Econ 107 Lab Exercise 2: Multi-variable Regression Analysis

Several Important Things

  • 1 Do Not forget attach your do-file (10 points, 6 points for do-file, 4 points for document)

  • 2 Please do not help others groups when you finished (This is a quiz)

  • 3 Check your email on my screen before you leave

Omitted Variable Bias

True model:

\[ y=\beta_0+\beta_1 x+\beta_2 z + u \]

Omitted variable model:

\[ y=\beta_0+\beta_1 x+v \]

where \( v=\beta_2 z + u \)

Omitted Variable Bias

Unbiased estimator:

\[ \hat{\beta}_1 \rightarrow \beta_1 \]

Omitted variable biased estimator:

\[ \hat{\beta}_1 \rightarrow \beta_1 + \rho_{xz}\frac{\sigma z}{\sigma x} \]

Solution

Control variable selection (choose the best subset variables):

  • 1 Do regress dependent variable on independent variable with one control variable each time.

  • 2 Check the change before and after adding each control variable (compare with regression without control variable).

  • 3 Choose the control variable which has a large change.

Data set

Go to Stock and Watson textbook data website

http://wps.aw.com/aw_stock_ie_3/178/45691/11696965.cw/

\( \rightarrow \) Data for Empirical Exercises and Test Bank

\( \rightarrow \) Download College Distance Data in Stata format.

Also, you need to download the data discription to understand the meanings of all the variables in this data set.

Question Part

Does lowering the cost of higher education improve student outcomes?

  • Data Analysis: Run a regression of years of completed education (ED) on distance to the nearest college (Dist), where Dist is measure in tens of miles.

  • Run multiple regressions including controls for each category of control variables (demographic characteristics, family background, etc.) and a single regression controlling for all categories at the same time.
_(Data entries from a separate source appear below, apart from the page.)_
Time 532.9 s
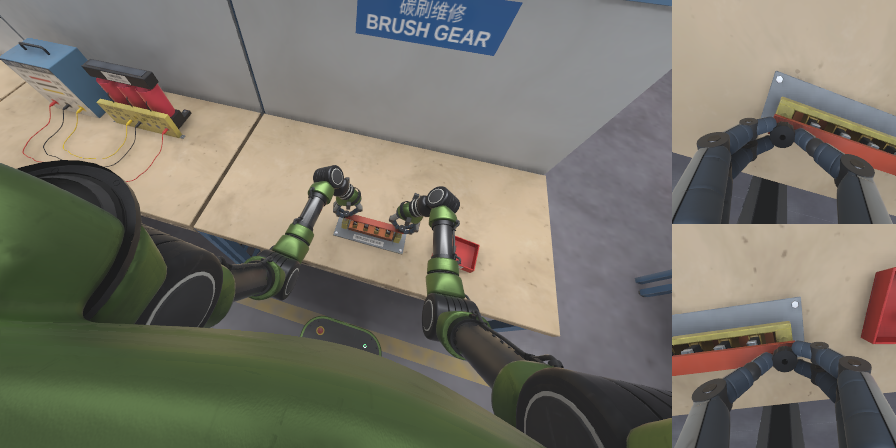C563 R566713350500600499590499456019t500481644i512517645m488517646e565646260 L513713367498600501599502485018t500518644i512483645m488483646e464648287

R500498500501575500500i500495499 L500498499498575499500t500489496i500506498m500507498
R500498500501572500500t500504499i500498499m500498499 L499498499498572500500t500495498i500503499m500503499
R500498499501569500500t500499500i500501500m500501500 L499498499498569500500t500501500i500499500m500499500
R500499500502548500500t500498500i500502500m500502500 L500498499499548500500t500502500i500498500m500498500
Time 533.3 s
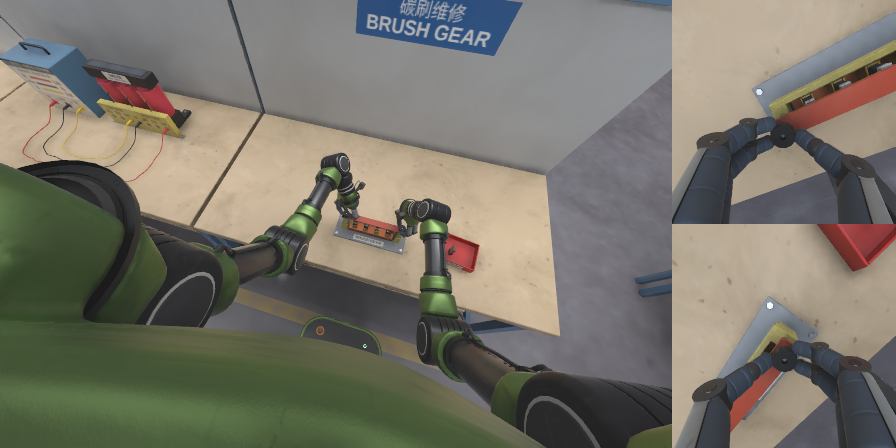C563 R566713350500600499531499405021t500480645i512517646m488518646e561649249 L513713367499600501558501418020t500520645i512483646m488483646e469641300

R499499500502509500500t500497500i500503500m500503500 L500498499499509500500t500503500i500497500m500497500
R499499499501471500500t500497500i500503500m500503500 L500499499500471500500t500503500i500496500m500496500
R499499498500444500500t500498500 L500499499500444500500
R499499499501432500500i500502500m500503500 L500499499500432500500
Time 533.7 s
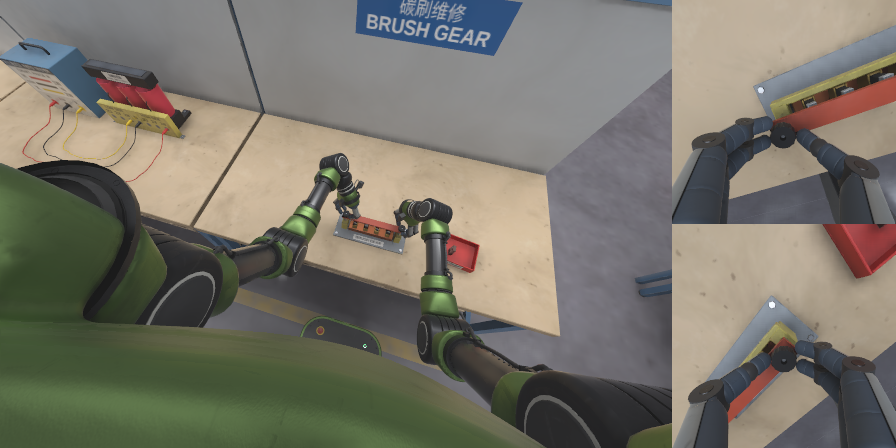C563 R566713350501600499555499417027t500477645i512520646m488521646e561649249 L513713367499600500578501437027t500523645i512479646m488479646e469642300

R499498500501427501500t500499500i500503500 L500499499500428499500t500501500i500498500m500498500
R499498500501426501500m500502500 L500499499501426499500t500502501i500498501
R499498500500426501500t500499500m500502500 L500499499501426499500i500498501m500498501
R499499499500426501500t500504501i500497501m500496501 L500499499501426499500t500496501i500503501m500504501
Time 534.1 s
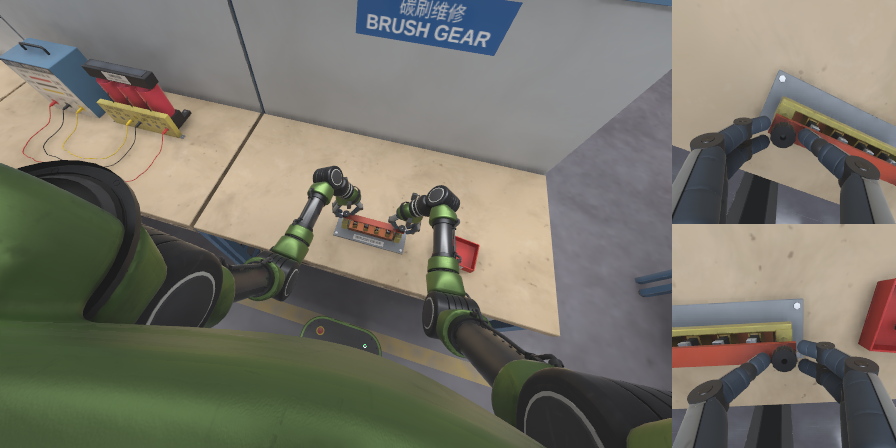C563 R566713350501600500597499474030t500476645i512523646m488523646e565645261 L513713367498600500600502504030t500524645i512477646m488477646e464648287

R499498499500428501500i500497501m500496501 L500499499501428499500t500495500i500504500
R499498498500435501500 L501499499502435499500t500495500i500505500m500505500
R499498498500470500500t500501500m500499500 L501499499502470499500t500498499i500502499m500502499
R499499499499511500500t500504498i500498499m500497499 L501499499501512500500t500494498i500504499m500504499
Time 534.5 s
Do not throw all control variables into one regression. Instead, think about what you would like to control for and decide which variables are most appropriate to use (find 3 control variables).

Question Part

  • Output: Use the outreg2 command to create a table of results.
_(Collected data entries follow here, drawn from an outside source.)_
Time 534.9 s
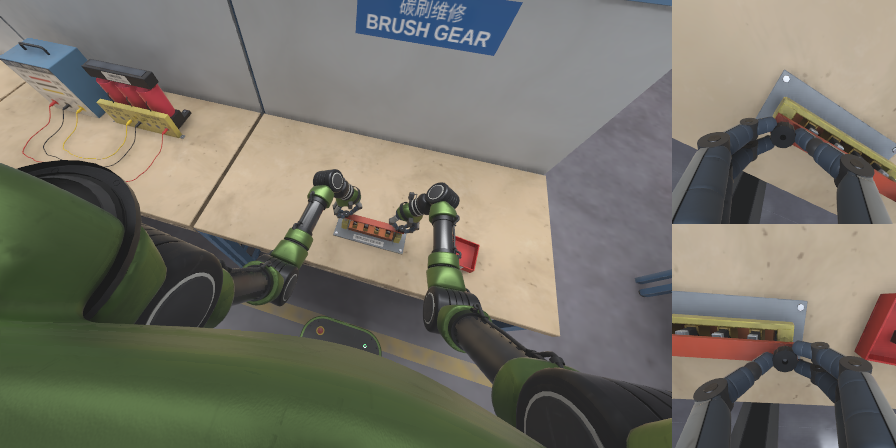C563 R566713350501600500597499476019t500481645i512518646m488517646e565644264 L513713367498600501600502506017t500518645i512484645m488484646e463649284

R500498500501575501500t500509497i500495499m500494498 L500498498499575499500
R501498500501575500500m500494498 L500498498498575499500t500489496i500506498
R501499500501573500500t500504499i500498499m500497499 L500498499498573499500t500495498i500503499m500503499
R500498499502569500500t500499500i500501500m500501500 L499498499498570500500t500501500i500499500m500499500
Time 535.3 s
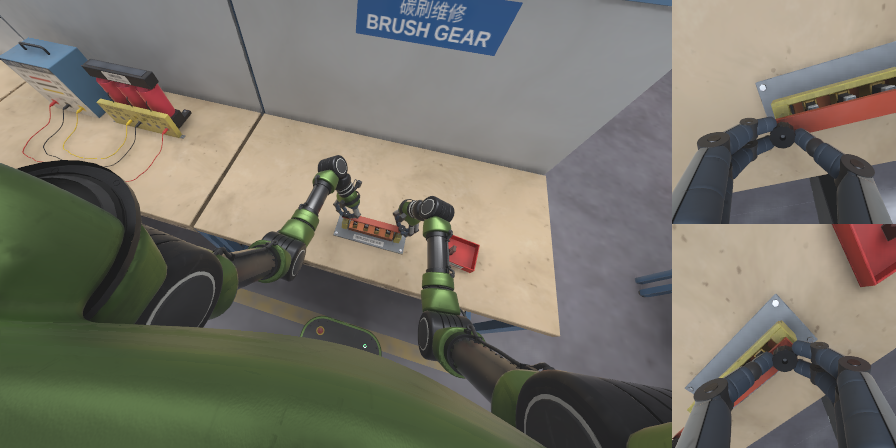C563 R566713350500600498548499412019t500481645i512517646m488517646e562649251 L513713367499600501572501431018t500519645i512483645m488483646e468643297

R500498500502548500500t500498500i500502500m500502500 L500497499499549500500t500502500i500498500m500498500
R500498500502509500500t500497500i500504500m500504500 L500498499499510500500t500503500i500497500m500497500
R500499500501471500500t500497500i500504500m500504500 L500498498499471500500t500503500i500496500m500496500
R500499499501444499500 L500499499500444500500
  • Write-Up: Does the distance from a university actually impact the years of education according to your results? In your most comprehensive regression, explain what elements remain in the error term and whether omitted variable bias exists. Argue that your estimated \( \hat{\beta}_1 \) is centered around the true \( \beta_1 \).

Do Not Forget

Email subject: 

Econ 107+Assignment name+your name+your student id

Email: Name+ID of all the group members

Assignment email: econ107lab@gmail.com